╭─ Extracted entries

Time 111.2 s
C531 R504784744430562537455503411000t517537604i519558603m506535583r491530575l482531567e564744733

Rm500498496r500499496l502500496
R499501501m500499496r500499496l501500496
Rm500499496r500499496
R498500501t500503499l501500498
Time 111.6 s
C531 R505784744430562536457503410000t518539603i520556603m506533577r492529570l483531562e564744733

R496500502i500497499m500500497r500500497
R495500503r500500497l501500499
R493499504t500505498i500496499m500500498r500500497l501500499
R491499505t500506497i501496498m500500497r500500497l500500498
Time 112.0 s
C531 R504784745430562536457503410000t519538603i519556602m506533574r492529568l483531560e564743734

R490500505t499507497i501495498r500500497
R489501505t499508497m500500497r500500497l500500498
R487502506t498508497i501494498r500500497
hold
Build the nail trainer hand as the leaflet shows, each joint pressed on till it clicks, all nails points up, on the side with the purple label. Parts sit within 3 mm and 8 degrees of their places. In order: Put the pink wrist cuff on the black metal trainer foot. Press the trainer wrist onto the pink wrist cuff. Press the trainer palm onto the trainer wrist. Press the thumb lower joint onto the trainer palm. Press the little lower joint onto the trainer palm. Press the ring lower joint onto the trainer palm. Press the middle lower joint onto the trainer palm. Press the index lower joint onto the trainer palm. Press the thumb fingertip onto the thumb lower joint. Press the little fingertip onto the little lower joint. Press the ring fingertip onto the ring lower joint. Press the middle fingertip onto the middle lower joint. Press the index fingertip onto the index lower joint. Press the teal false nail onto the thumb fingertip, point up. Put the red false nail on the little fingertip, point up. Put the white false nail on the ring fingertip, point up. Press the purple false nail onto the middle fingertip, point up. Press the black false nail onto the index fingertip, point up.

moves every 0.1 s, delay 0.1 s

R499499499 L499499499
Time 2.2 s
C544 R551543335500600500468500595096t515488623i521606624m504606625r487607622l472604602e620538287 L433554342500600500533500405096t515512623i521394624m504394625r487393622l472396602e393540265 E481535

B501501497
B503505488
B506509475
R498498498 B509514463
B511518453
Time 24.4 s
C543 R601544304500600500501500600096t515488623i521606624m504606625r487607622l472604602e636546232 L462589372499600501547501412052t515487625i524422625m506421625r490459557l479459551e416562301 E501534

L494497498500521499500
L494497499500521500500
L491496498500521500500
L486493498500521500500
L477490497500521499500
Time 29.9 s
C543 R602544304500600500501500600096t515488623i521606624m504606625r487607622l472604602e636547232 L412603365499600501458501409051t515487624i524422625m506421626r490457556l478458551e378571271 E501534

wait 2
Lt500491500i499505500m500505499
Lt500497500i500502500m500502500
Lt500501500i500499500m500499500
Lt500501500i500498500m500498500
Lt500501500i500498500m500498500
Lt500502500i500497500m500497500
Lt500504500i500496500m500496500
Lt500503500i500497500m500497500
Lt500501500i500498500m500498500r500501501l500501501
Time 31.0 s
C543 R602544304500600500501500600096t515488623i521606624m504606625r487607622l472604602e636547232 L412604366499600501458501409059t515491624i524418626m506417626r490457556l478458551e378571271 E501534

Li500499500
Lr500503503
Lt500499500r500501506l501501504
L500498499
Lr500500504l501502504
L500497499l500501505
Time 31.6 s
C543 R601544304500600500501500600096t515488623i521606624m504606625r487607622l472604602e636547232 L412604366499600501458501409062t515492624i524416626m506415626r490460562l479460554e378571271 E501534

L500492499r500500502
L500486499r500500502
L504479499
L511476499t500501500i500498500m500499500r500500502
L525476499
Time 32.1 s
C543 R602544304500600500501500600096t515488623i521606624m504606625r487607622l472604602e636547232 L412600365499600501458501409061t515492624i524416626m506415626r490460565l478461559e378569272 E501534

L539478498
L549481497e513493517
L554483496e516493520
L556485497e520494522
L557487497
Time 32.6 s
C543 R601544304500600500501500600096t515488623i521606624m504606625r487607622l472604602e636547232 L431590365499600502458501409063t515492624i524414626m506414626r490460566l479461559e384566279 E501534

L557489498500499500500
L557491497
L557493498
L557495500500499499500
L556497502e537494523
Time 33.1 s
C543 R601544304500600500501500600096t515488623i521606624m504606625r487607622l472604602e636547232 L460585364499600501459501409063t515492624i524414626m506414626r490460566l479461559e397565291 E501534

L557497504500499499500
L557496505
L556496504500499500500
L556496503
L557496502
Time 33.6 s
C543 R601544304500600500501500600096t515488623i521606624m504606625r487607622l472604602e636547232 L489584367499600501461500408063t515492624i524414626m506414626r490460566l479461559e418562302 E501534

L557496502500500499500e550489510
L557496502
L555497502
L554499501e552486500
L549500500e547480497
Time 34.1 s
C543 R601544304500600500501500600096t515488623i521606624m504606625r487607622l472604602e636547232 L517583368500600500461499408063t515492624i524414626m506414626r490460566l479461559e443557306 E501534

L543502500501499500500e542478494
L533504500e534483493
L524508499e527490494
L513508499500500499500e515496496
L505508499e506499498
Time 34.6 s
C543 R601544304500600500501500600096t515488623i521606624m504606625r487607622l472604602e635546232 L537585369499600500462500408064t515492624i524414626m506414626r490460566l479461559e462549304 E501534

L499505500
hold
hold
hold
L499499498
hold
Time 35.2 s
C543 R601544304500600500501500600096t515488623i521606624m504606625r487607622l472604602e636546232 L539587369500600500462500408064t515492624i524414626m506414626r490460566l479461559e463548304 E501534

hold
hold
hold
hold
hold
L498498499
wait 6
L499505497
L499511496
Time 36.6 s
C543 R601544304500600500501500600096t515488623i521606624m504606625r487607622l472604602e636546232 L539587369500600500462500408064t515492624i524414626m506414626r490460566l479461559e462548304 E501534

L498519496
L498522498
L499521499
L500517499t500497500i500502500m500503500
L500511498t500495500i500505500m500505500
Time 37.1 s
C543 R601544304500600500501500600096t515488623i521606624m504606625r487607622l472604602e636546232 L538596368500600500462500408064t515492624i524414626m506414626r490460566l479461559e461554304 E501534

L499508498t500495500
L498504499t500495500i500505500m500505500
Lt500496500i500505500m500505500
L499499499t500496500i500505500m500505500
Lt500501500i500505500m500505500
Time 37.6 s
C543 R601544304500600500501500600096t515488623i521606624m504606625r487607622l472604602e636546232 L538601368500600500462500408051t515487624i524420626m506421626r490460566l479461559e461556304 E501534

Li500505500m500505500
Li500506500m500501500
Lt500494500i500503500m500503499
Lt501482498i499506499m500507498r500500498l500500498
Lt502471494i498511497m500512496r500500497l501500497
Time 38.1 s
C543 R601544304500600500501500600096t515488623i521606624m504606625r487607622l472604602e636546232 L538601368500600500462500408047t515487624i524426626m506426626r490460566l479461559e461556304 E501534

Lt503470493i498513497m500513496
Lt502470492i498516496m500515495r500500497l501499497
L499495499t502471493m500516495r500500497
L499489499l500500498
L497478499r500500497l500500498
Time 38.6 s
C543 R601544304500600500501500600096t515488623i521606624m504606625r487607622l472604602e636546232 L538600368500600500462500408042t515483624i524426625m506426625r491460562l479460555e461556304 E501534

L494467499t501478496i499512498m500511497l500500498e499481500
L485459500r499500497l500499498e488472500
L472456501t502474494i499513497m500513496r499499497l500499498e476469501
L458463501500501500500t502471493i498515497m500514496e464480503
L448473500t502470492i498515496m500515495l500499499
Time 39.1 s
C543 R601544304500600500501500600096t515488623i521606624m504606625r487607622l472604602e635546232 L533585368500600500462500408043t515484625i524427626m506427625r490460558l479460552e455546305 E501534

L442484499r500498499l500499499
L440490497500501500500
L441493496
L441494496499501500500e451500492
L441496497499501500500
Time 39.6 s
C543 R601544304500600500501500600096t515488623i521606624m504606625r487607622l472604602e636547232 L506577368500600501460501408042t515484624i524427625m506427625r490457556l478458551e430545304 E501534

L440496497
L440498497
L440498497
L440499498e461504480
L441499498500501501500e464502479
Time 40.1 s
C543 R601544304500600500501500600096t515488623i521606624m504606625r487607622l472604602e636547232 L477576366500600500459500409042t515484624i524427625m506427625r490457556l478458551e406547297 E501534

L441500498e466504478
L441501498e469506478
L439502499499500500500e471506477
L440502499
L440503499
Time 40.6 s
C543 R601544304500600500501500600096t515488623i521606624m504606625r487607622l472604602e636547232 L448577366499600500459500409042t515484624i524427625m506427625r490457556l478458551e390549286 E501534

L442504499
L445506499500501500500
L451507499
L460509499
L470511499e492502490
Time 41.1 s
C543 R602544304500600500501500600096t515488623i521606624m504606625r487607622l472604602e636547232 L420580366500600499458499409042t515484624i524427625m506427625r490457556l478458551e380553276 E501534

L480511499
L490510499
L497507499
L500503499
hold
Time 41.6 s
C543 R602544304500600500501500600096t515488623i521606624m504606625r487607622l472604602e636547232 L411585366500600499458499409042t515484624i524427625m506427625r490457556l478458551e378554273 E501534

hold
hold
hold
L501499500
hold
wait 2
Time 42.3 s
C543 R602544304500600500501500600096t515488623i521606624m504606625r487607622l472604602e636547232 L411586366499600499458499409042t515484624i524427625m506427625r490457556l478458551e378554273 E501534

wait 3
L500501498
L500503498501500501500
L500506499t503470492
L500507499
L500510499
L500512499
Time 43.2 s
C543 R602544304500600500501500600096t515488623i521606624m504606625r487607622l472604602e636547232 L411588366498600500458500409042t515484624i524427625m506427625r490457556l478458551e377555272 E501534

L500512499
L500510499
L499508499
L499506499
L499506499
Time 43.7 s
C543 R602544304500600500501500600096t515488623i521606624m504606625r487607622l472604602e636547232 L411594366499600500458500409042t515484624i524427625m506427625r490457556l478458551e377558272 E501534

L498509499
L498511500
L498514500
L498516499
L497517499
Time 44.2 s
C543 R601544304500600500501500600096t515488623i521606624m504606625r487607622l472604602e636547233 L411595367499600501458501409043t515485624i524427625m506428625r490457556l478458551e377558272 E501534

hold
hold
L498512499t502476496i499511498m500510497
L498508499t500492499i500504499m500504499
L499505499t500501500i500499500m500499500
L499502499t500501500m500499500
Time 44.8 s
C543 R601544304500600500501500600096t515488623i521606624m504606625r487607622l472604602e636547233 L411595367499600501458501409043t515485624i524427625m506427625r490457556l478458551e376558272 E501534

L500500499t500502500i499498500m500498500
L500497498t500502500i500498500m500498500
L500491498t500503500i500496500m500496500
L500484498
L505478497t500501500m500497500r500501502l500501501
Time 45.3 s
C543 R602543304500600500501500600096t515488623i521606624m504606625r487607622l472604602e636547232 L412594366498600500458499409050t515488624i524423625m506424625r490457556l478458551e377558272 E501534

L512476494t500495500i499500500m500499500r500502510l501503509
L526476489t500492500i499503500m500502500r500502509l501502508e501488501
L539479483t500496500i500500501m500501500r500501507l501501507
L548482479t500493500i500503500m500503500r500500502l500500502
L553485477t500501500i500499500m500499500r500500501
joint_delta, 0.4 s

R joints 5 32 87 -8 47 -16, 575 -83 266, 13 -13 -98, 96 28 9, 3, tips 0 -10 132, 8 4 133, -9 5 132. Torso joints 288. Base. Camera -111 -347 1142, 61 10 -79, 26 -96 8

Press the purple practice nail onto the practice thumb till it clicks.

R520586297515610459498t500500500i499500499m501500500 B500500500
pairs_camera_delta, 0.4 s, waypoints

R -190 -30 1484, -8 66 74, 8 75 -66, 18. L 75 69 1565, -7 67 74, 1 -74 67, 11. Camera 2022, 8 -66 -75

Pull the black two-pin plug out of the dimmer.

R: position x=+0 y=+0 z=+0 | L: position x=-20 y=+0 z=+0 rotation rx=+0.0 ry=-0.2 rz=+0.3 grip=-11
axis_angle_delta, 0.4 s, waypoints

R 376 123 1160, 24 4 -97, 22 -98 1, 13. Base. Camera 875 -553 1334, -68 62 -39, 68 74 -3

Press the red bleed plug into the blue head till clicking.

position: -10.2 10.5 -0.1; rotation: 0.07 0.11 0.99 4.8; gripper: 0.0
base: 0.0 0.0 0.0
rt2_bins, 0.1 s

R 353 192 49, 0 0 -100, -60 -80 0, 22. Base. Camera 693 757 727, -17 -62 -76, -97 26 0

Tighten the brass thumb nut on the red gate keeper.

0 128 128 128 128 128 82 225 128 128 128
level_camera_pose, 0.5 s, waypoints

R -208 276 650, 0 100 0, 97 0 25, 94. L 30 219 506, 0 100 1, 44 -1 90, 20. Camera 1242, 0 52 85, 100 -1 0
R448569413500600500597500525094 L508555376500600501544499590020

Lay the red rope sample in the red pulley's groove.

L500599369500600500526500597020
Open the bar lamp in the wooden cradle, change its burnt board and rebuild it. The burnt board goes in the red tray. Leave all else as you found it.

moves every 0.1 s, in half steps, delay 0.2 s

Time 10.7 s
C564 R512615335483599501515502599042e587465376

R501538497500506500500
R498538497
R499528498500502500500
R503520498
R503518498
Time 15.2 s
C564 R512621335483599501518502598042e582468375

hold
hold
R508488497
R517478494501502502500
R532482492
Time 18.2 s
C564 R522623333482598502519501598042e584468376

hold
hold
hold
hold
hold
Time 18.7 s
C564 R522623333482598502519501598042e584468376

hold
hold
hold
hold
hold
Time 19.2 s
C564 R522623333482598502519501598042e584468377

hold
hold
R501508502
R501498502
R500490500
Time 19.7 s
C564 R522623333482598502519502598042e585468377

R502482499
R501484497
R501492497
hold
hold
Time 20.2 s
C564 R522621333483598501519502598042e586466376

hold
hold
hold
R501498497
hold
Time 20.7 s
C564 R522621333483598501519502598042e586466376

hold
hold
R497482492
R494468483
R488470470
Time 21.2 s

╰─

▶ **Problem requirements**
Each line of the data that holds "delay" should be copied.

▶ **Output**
moves every 0.1 s, delay 0.1 s
moves every 0.1 s, in half steps, delay 0.2 s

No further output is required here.